Lightning-AI / pytorch-lightning

Pretrain, finetune and deploy AI models on multiple GPUs, TPUs with zero code changes.
https://lightning.ai
Apache License 2.0
27.92k stars 3.34k forks source link

Bug of SingleDeviceStrategy: incoherent device between accelerator and strategy when accelerator="auto" #18902

Open ZekunZh opened 10 months ago

ZekunZh commented 10 months ago

Bug description

Hello lighting team,

I observed a strange behaviour of SingleDeviceStrategy: when using Trainer(accelerator="auto", strategy="single_device"), the strategy's accelerator is not correctly detected.

For example, the following code snippet:

    trainer = Trainer(accelerator="auto", strategy="single_device")
    print("accelerator:", trainer.accelerator)
    print("strategy's root device:", trainer.strategy.root_device)

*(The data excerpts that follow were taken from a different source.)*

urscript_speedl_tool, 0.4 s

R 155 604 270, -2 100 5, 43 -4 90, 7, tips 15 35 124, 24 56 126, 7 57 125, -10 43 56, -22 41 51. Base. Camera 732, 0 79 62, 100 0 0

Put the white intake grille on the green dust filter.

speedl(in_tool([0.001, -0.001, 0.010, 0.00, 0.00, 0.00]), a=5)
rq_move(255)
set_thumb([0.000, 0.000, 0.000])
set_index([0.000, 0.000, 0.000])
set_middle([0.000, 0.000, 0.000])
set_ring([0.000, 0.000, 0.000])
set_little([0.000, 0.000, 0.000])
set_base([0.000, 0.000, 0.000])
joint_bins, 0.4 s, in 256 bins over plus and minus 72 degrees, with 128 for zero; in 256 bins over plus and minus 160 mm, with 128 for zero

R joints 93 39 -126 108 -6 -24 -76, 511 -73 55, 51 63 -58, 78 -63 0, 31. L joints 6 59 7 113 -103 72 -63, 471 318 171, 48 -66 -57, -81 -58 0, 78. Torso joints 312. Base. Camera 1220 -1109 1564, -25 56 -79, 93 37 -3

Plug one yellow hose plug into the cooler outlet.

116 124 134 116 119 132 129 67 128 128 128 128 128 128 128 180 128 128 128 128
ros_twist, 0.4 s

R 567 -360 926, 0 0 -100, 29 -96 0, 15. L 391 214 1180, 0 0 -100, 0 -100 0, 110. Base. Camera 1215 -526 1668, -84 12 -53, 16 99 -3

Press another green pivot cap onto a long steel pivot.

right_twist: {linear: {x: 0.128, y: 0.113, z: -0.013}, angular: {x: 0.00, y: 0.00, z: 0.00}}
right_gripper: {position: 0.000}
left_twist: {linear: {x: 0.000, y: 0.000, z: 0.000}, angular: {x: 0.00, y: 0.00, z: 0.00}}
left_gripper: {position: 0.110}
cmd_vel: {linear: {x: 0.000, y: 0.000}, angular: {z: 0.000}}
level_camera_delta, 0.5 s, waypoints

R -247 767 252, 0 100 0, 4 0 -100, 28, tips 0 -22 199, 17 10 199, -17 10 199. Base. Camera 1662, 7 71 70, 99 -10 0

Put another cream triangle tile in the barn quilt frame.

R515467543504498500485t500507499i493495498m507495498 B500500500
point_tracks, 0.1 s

When running on a machine with GPU, I got:

accelerator: <lightning.pytorch.accelerators.cuda.CUDAAccelerator object at 0x7faefe6c4890>
strategy's root device: cpu

There's a mismatch between the accelerator and strategy's device, and will raise this error when running inference:

lightning.fabric.utilities.exceptions.MisconfigurationException: Device should be GPU, got cpu instead

What version are you seeing the problem on?

v2.0

How to reproduce the bug

from lightning import LightningModule
from lightning.pytorch import Trainer
import torch
import torch.nn as nn
import torch.nn.functional as F
from torch.utils.data import DataLoader, Dataset

class SimpleDataset(Dataset):
    def __len__(self):
        return 1000

    def __getitem__(self, idx):
        return torch.randn((1, 28, 28))

class SimpleModel(LightningModule):
    def __init__(self):
        super(SimpleModel, self).__init__()
        self.layer1 = nn.Linear(28 * 28, 512)
        self.layer2 = nn.Linear(512, 512)
        self.layer3 = nn.Linear(512, 512)
        self.layer4 = nn.Linear(512, 512)
        self.layer5 = nn.Linear(512, 10)

    def forward(self, x):
        x = x.view(x.size(0), -1)
        x = F.relu(self.layer1(x))
        x = F.relu(self.layer2(x))
        x = F.relu(self.layer3(x))
        x = F.relu(self.layer4(x))
        x = self.layer5(x)
        return x

    def predict_step(self, batch, batch_idx, dataloader_idx=None):
        return self(batch)

    def configure_optimizers(self):
        return torch.optim.Adam(self.parameters())

if __name__ == '__main__':
    trainer = Trainer(accelerator="auto", strategy="single_device")
    print("accelerator", trainer.accelerator)
    print("strategy's root device", trainer.strategy.root_device)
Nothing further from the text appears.